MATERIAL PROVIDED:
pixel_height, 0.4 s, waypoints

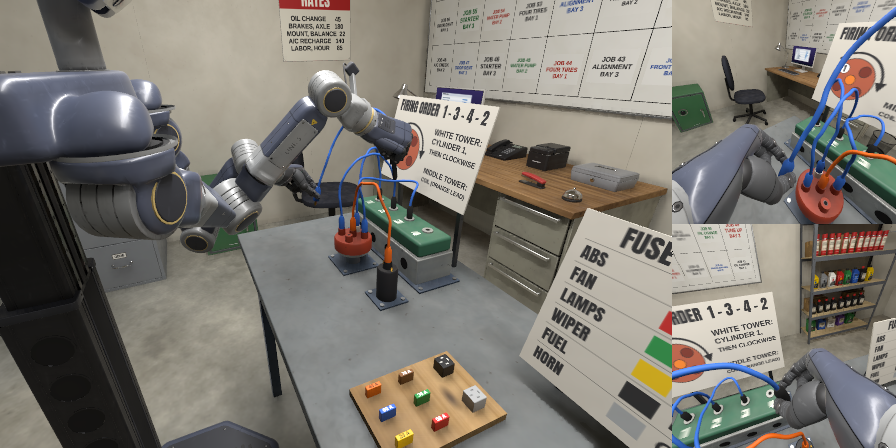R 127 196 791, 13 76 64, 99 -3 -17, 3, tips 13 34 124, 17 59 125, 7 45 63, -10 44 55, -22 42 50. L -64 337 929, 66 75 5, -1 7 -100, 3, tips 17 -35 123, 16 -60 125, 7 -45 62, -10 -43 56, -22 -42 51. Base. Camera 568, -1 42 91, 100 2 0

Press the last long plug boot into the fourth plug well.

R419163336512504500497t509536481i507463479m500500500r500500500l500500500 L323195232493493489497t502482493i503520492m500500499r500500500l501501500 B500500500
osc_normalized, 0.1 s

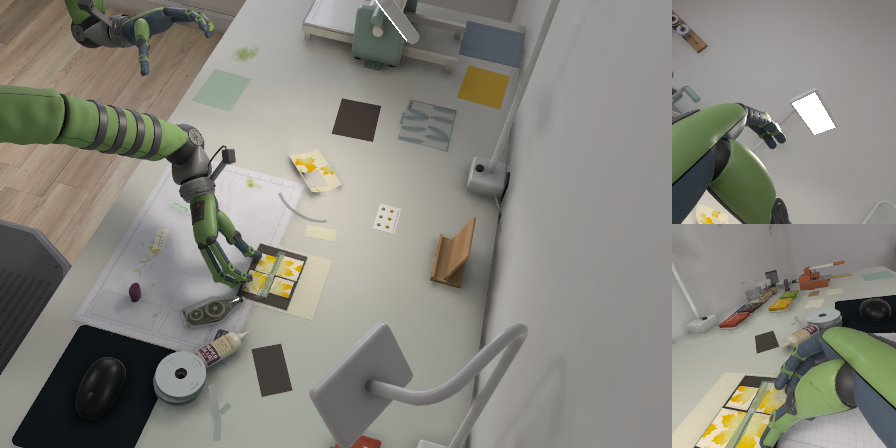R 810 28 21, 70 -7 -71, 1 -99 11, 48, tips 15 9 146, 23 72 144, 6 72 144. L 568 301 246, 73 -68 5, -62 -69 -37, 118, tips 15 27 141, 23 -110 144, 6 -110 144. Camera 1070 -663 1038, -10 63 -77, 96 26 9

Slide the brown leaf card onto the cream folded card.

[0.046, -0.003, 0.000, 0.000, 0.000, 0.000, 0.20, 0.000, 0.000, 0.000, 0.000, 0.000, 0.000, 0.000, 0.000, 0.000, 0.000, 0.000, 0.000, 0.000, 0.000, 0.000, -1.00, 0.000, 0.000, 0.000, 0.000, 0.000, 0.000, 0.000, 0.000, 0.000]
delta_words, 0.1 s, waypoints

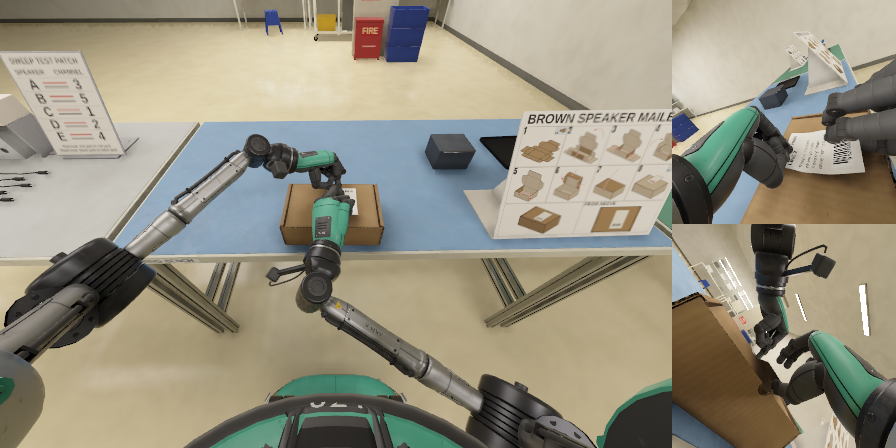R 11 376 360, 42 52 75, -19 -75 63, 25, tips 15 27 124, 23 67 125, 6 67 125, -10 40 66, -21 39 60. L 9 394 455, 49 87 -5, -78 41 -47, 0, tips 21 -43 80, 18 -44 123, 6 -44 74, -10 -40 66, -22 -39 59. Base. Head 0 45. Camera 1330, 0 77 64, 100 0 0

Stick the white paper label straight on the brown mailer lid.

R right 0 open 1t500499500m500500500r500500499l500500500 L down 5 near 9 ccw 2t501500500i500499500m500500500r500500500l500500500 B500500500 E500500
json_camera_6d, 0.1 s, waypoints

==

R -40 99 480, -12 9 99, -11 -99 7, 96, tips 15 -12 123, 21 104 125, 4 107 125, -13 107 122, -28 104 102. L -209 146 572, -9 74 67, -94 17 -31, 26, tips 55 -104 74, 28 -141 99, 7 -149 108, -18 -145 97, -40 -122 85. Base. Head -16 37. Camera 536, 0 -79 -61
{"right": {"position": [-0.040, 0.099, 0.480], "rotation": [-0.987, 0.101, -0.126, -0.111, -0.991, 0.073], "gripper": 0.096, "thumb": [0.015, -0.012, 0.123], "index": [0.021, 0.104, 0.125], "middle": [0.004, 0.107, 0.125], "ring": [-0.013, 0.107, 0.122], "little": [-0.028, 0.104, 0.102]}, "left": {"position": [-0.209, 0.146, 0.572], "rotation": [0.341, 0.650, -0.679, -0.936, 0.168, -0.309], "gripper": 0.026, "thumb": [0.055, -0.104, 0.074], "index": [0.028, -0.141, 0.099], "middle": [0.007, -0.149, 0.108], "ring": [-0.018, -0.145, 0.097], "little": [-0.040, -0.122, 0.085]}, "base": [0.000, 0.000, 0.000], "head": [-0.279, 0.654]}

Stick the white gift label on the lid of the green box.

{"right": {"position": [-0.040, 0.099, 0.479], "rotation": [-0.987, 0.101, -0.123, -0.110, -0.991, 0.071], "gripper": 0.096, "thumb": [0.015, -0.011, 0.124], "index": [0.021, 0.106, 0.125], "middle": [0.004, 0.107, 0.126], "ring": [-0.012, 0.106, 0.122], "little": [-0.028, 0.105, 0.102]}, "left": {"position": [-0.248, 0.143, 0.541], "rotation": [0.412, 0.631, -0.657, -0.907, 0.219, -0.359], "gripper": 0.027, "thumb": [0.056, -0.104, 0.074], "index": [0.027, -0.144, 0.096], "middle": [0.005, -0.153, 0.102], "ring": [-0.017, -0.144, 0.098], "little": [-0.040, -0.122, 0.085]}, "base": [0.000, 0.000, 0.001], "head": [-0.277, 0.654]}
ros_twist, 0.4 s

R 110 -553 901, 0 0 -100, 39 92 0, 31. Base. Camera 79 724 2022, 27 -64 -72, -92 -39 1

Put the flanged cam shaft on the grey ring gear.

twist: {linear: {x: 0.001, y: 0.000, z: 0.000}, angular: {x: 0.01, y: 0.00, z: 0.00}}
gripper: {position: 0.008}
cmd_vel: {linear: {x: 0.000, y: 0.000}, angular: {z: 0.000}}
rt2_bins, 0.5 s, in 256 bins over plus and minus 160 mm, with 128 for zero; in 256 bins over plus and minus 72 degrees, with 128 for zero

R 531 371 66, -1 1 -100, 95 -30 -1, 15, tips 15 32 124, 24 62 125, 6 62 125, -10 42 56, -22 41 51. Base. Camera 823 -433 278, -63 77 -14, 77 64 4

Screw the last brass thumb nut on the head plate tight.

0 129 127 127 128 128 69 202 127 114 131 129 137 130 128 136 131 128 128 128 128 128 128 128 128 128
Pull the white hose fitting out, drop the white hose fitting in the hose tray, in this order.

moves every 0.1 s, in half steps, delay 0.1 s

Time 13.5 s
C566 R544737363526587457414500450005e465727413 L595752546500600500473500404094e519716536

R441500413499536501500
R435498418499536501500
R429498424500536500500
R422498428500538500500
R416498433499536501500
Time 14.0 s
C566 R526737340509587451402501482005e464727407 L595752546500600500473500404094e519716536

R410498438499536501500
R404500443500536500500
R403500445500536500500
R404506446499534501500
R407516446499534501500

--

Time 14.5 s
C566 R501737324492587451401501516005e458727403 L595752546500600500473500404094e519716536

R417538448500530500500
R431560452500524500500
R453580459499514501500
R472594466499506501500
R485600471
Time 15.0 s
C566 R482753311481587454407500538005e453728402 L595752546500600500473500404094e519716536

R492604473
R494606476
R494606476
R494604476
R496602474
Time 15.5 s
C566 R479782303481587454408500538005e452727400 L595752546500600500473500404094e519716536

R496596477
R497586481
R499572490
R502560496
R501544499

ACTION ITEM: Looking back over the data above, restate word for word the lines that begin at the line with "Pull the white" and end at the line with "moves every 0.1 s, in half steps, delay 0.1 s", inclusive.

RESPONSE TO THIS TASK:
Pull the white hose fitting out, drop the white hose fitting in the hose tray, in this order.

moves every 0.1 s, in half steps, delay 0.1 s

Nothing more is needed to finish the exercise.